Le Bureau a déterminé que le pilote a poursuivi la descente au-dessous de la MDA sans les références visuelles nécessaires.

1.0 Renseignements de base

1.1 Déroulement du vol

Le Cessna 402B de la compagnie Air Satellite, assurant le vol 638, a décollé de Lourdes-de-Blanc-Sablon (Québec) selon les règles de vol aux instruments (IFR) Note de bas de page 1 à destination de Havre-Saint-Pierre (Québec) avec un chargement de courrier.

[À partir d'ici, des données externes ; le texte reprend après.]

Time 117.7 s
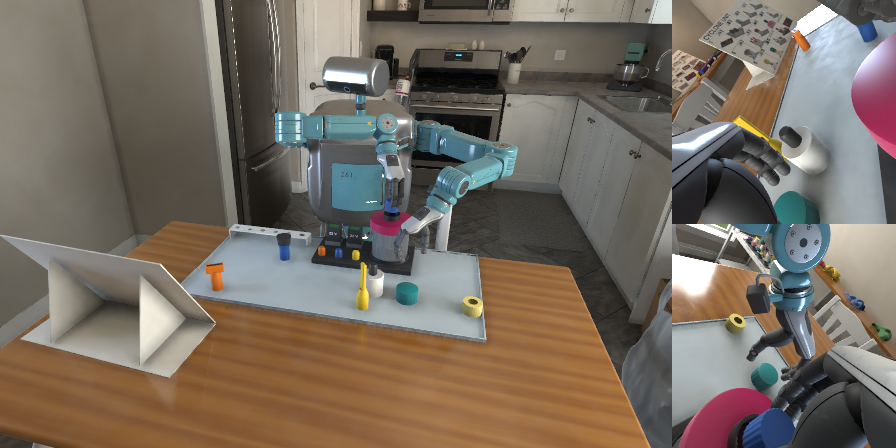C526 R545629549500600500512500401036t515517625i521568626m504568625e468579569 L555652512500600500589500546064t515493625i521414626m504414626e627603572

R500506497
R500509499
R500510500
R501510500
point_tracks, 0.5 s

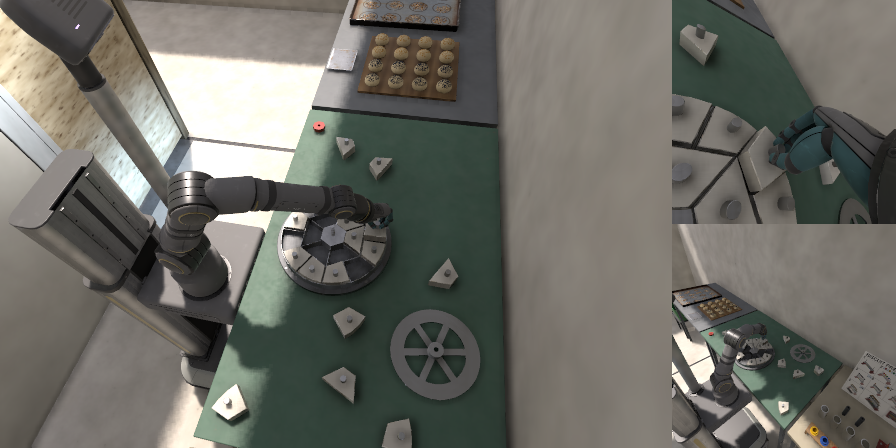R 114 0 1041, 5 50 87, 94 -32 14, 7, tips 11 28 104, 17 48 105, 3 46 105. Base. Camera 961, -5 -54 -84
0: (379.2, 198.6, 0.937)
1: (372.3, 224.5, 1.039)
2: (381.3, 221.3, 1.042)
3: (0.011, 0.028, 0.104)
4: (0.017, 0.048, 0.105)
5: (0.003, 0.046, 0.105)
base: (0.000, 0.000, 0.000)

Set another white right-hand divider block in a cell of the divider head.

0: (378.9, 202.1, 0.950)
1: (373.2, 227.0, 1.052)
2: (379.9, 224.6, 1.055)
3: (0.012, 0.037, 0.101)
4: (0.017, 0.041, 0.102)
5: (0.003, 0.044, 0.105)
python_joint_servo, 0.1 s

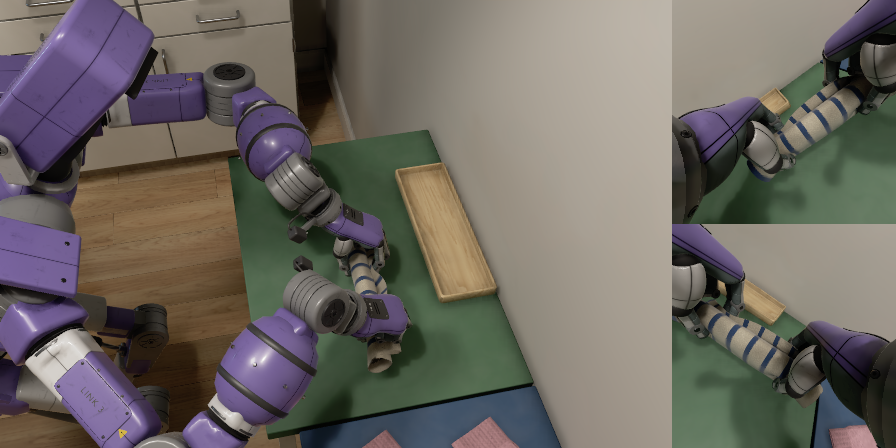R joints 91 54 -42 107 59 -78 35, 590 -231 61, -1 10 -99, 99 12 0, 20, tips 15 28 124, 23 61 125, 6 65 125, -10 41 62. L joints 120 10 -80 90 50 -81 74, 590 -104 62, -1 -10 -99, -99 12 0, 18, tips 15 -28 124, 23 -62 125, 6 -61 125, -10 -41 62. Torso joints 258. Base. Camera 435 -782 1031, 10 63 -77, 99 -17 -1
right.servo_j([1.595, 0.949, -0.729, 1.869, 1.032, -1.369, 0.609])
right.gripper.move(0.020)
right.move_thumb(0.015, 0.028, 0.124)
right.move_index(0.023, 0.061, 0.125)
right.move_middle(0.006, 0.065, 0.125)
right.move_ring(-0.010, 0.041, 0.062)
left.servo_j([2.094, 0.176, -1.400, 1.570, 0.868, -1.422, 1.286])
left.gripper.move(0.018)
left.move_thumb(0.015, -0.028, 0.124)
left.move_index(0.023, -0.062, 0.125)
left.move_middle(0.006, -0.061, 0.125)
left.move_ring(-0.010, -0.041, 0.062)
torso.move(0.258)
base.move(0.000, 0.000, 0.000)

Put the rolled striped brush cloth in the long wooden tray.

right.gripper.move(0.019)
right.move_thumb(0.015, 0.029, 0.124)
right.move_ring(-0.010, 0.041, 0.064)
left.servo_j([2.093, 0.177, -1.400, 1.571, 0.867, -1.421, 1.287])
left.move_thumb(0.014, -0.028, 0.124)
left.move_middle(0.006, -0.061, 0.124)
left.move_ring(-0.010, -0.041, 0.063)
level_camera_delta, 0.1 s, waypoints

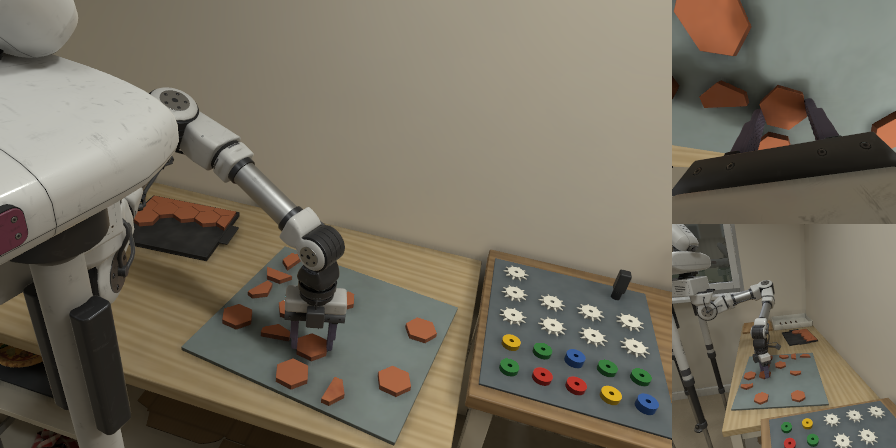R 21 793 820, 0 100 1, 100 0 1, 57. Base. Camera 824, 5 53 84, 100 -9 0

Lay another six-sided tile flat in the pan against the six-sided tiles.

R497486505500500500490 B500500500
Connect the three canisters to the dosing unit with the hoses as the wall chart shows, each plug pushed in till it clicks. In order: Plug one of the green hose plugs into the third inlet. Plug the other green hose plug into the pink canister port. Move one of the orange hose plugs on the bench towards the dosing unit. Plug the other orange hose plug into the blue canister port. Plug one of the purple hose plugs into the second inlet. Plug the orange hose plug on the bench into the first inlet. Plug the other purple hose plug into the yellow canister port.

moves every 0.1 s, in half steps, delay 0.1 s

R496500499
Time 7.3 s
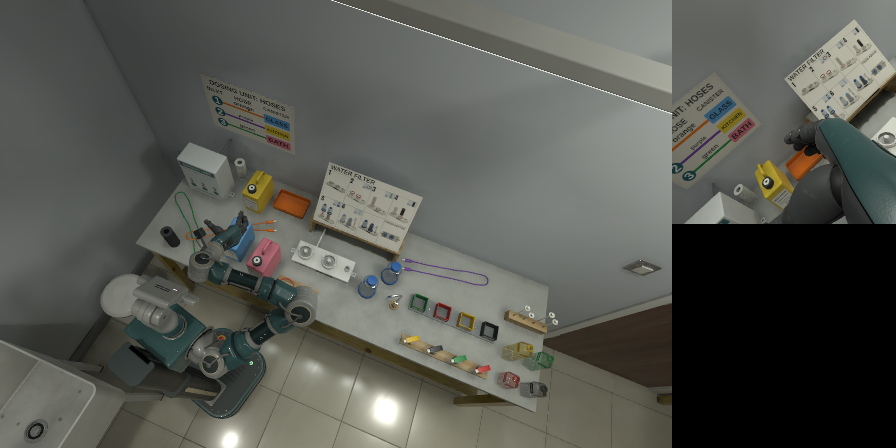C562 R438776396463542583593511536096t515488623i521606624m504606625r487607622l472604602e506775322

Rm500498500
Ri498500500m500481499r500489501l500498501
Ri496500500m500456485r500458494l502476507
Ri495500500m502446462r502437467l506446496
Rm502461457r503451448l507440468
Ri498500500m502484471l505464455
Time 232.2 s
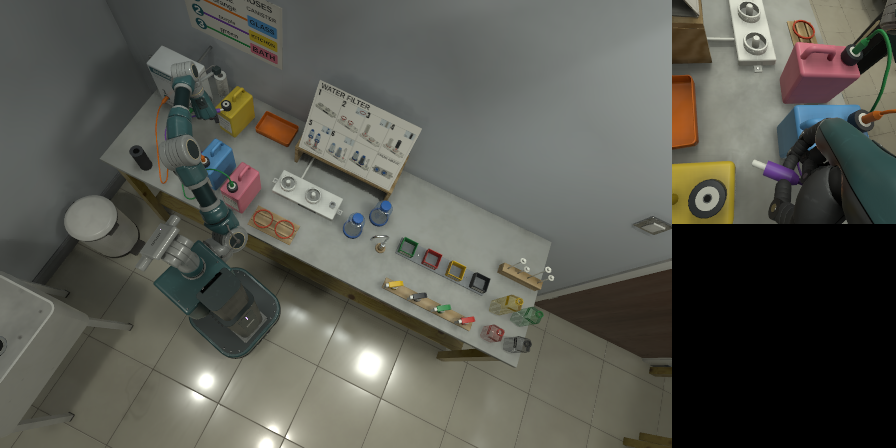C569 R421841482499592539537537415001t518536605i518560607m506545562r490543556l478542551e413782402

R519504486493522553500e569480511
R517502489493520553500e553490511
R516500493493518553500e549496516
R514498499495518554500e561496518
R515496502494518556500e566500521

À 6 000 pieds au-dessus du niveau de la mer (asl), il régnait des conditions météorologiques de vol à vue (VMC). À environ 35 milles marins (nm) de Havre-Saint-Pierre, le pilote a commencé sa descente. À 25 nm de l'aéroport et à une altitude de 5 000 pieds asl, le pilote a contacté le spécialiste de la station d'information de vol (FSS) de Sept-Îles (Québec) par le biais de l'installation radio télécommandée (RCO). Il a demandé les conditions météorologiques pour l'aéroport de Havre-Saint-Pierre. Le spécialiste lui a transmis le dernier rapport météorologique disponible pour la FSS de Havre-Saint-Pierre. Ce rapport avait été émis trois heures auparavant par Environnement Canada. La séquence météorologique indiquait des conditions VMC. Le pilote pouvait apercevoir la ville de Havre-Saint-Pierre quand il a commencé l'approche faisceau arrière pour la piste 27.

Durant la descente, l'aéronef a pénétré dans des averses de neige. Le pilote a contacté la compagnie pour vérifier les conditions météorologiques à l'aéroport de Havre-Saint-Pierre et on lui a mentionné qu'il y avait des chutes de neige légère. Le pilote a continué son approche jusqu'à la MDA indiquée sur la carte d'approche de Havre-Saint-Pierre, soit 420 pieds asl. Il y avait de la turbulence modérée durant l'approche. Le pilote a essayé de garder le contrôle de l'appareil pendant qu'il communiquait par radio pour essayer d'obtenir des informations plus précises sur les conditions météorologiques. Un des pilotes de la compagnie lui a signalé que les chutes de neige étaient plus importantes. L'aéronef s'est alors incliné à droite. Le pilote a corrigé ce mouvement et, au même moment, les roues ont touché le sol. L'aéronef s'est écrasé et a glissé sur le ventre sur une distance d'environ 100 pieds avant de s'arrêter. Le pilote a subi des blessures légères; l'appareil a subi des dommages importants.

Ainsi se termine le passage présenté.